Comentário editorial
Nesta leitura prática, a decisão é organizada para mostrar o que o STJ efetivamente registrou e quais dados devem ser conferidos antes de transportar o entendimento para uma situação cotidiana. O recorte processual é REsp, julgado por QUARTA TURMA, sob relatoria de JOÃO OTÁVIO DE NORONHA.

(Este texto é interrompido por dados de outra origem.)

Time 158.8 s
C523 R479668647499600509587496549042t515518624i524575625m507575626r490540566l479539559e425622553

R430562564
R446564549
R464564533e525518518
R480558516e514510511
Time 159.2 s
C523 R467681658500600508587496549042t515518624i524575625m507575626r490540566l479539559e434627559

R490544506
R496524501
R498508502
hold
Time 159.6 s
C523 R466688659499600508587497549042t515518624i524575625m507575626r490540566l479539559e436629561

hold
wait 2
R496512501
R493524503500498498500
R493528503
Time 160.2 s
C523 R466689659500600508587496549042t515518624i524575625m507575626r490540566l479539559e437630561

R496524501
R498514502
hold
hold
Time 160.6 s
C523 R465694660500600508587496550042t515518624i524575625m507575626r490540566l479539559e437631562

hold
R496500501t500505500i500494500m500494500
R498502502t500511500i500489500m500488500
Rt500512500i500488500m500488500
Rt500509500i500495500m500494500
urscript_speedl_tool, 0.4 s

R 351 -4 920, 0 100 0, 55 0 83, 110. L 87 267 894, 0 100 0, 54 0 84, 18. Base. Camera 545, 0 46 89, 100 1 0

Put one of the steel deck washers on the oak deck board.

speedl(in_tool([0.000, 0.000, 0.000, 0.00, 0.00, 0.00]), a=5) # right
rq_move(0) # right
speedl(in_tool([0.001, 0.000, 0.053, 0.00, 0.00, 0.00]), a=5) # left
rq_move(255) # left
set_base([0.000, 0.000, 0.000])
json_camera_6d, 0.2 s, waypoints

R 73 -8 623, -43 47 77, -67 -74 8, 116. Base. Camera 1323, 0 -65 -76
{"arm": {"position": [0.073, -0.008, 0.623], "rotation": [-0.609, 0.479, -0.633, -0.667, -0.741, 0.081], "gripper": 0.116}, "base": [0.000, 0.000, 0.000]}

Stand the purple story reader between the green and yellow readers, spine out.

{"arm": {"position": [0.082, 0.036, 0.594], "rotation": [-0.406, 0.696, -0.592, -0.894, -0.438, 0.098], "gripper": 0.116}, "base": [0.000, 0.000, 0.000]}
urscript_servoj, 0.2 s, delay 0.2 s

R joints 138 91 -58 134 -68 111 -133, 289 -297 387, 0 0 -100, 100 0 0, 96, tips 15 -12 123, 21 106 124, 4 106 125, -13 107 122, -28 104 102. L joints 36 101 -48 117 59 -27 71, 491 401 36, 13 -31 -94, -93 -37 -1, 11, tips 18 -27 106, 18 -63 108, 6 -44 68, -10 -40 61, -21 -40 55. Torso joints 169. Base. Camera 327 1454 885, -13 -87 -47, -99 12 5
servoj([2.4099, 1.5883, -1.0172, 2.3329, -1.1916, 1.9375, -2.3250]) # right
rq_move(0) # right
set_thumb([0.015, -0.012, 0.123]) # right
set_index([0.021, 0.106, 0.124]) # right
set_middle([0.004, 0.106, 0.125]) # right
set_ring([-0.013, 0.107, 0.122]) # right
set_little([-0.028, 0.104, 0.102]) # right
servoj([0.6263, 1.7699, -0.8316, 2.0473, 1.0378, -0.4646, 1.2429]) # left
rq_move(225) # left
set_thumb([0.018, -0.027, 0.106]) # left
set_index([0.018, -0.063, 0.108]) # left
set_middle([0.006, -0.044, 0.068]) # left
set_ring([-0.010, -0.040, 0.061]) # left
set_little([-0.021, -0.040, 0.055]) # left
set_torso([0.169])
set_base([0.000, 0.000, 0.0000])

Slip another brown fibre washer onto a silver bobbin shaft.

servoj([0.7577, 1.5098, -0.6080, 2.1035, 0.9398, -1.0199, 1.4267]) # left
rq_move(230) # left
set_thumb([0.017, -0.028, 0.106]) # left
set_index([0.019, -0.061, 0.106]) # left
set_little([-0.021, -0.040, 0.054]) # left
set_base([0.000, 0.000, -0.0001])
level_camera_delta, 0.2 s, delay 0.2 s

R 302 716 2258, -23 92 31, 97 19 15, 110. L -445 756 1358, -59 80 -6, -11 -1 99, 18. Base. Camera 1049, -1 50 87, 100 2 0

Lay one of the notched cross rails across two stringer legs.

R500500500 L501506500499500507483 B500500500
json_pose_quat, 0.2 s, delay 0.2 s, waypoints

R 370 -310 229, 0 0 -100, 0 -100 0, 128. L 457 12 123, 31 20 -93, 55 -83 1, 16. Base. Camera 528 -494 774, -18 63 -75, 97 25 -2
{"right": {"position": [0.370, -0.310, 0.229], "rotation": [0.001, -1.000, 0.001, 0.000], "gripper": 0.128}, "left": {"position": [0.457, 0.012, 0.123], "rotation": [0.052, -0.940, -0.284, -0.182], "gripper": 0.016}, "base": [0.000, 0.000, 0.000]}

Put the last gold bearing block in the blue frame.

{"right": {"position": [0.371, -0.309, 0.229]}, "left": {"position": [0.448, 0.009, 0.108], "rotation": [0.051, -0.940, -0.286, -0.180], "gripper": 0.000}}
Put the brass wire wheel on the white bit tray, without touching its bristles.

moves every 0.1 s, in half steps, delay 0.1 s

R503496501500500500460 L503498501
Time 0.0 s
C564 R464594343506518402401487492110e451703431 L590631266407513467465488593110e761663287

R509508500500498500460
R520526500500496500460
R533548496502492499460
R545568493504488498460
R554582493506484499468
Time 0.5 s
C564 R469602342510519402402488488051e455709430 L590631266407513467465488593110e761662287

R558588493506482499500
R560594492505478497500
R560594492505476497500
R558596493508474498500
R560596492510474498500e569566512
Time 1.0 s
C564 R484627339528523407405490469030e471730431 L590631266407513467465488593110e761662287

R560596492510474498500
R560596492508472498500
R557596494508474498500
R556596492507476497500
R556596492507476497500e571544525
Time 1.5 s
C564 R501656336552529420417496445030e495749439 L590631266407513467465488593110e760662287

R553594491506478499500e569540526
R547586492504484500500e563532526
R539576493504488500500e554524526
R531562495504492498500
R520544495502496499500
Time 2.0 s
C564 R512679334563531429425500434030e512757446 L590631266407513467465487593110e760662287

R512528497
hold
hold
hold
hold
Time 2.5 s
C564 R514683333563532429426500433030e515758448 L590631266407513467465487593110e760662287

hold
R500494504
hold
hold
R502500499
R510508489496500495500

Para o cidadão, o ponto essencial é não tratar a ementa como uma regra automática: fatos, pedidos, fase processual e legislação aplicável precisam ser comparados com o caso concreto. Quando o julgamento repercutir em mobilidade, veículos, sanções ou direitos do condutor, essa conexão deve estar expressa no próprio texto oficial.
Pontos centrais da ementa
- Recurso especial interposto contra acórdão proferido em apelação nos autos de ação de busca e apreensão.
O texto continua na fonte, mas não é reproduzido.